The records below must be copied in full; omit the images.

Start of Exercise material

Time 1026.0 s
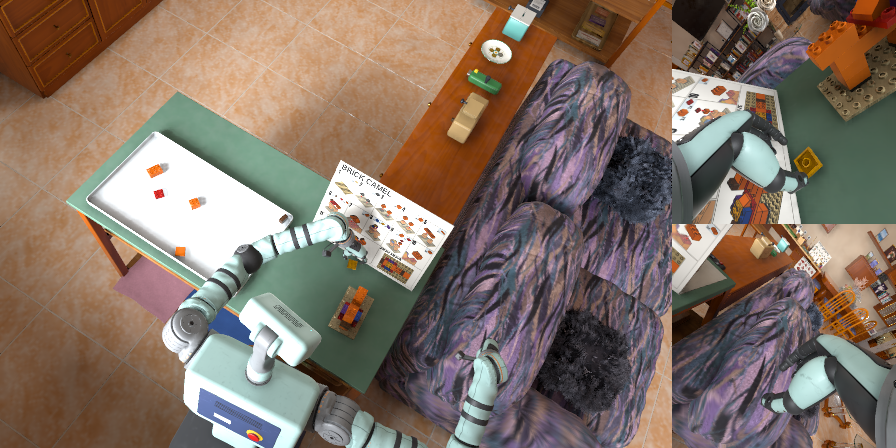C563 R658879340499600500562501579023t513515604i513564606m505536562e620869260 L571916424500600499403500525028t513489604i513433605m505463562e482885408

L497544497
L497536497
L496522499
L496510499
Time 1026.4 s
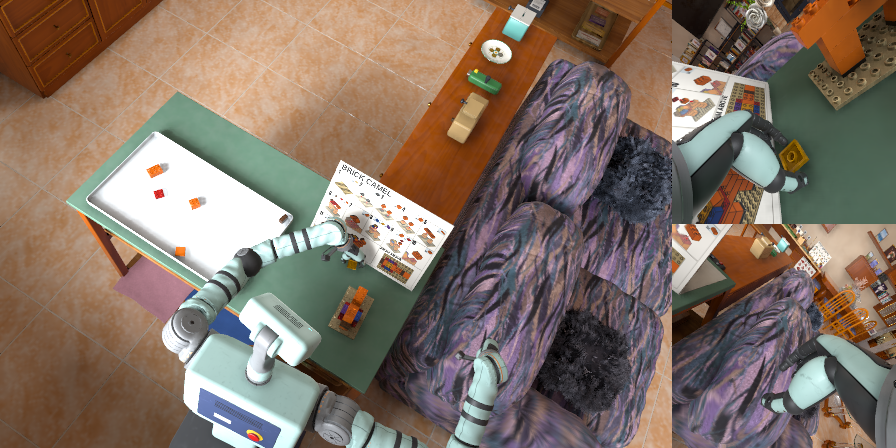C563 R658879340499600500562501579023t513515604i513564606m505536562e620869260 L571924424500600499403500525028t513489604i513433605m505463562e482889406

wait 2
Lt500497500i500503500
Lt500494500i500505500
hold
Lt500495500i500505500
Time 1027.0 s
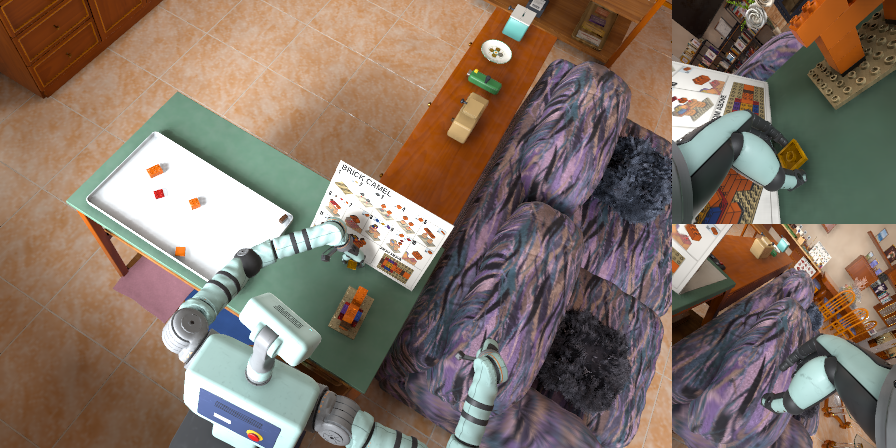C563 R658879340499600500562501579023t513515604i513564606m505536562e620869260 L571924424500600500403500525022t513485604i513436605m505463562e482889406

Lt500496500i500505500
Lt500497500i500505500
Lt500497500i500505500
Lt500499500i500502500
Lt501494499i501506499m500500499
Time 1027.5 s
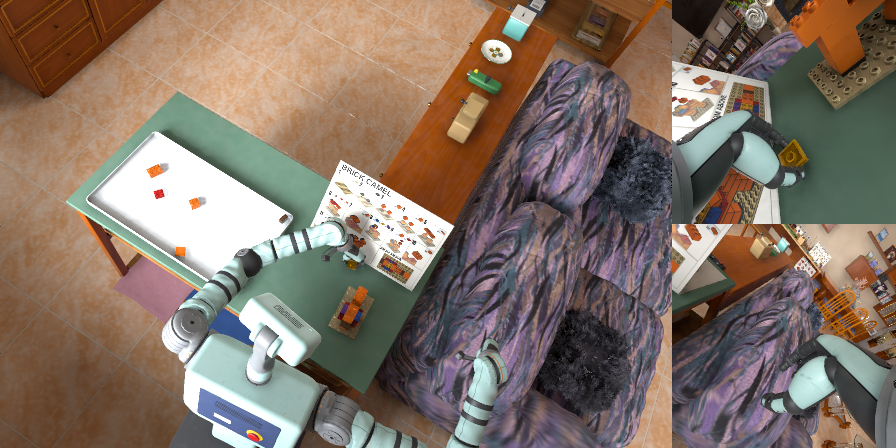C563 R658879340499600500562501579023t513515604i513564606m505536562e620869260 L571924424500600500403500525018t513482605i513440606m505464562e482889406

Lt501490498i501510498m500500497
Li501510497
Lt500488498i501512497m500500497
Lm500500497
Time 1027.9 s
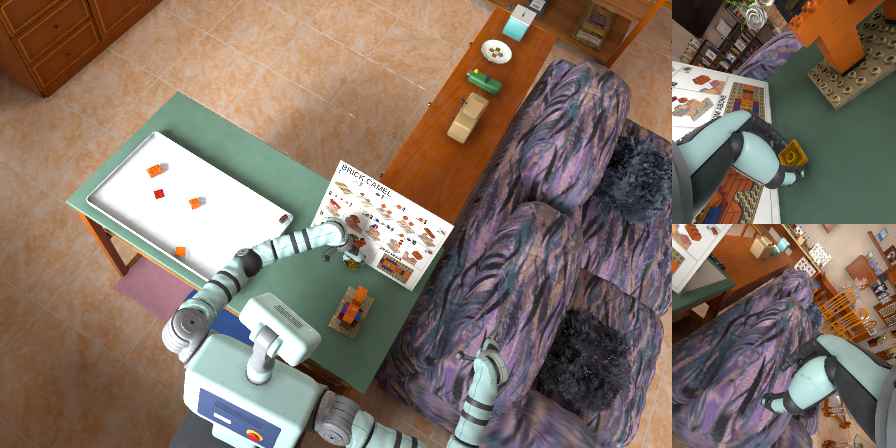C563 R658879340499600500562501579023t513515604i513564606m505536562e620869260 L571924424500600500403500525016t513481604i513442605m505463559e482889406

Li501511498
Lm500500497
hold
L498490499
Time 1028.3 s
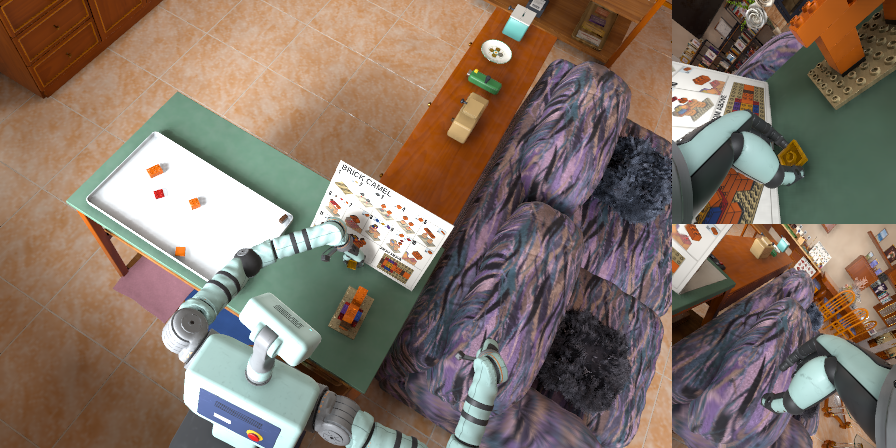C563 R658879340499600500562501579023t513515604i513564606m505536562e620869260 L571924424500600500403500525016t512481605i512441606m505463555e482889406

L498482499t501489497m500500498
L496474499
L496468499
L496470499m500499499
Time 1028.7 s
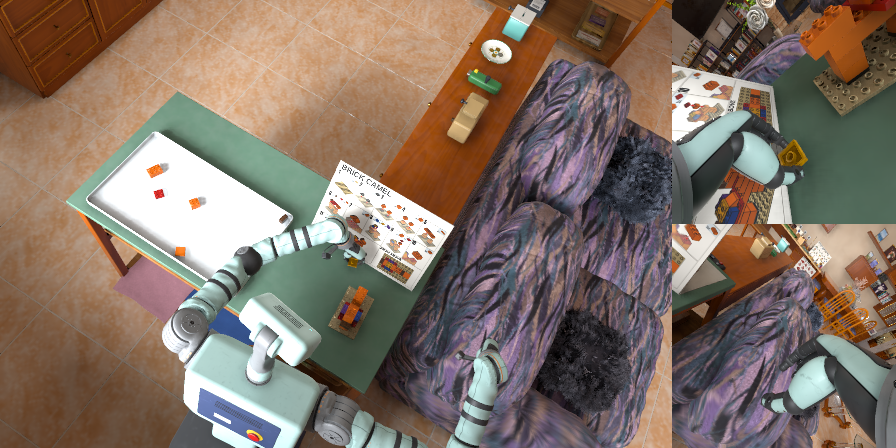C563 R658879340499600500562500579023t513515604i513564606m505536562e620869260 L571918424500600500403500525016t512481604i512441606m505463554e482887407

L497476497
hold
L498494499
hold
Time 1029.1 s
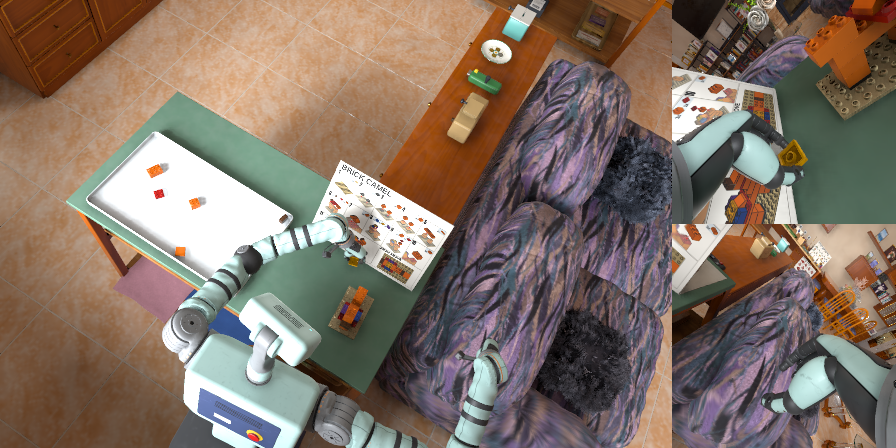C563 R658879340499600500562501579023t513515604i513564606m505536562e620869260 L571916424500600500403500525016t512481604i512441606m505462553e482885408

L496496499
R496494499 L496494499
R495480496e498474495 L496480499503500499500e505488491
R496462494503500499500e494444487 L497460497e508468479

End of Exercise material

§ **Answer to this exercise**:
Time 1026.0 s
C563 R658879340499600500562501579023t513515604i513564606m505536562e620869260 L571916424500600499403500525028t513489604i513433605m505463562e482885408

L497544497
L497536497
L496522499
L496510499
Time 1026.4 s
C563 R658879340499600500562501579023t513515604i513564606m505536562e620869260 L571924424500600499403500525028t513489604i513433605m505463562e482889406

wait 2
Lt500497500i500503500
Lt500494500i500505500
hold
Lt500495500i500505500
Time 1027.0 s
C563 R658879340499600500562501579023t513515604i513564606m505536562e620869260 L571924424500600500403500525022t513485604i513436605m505463562e482889406

Lt500496500i500505500
Lt500497500i500505500
Lt500497500i500505500
Lt500499500i500502500
Lt501494499i501506499m500500499
Time 1027.5 s
C563 R658879340499600500562501579023t513515604i513564606m505536562e620869260 L571924424500600500403500525018t513482605i513440606m505464562e482889406

Lt501490498i501510498m500500497
Li501510497
Lt500488498i501512497m500500497
Lm500500497
Time 1027.9 s
C563 R658879340499600500562501579023t513515604i513564606m505536562e620869260 L571924424500600500403500525016t513481604i513442605m505463559e482889406

Li501511498
Lm500500497
hold
L498490499
Time 1028.3 s
C563 R658879340499600500562501579023t513515604i513564606m505536562e620869260 L571924424500600500403500525016t512481605i512441606m505463555e482889406

L498482499t501489497m500500498
L496474499
L496468499
L496470499m500499499
Time 1028.7 s
C563 R658879340499600500562500579023t513515604i513564606m505536562e620869260 L571918424500600500403500525016t512481604i512441606m505463554e482887407

L497476497
hold
L498494499
hold
Time 1029.1 s
C563 R658879340499600500562501579023t513515604i513564606m505536562e620869260 L571916424500600500403500525016t512481604i512441606m505462553e482885408

L496496499
R496494499 L496494499
R495480496e498474495 L496480499503500499500e505488491
R496462494503500499500e494444487 L497460497e508468479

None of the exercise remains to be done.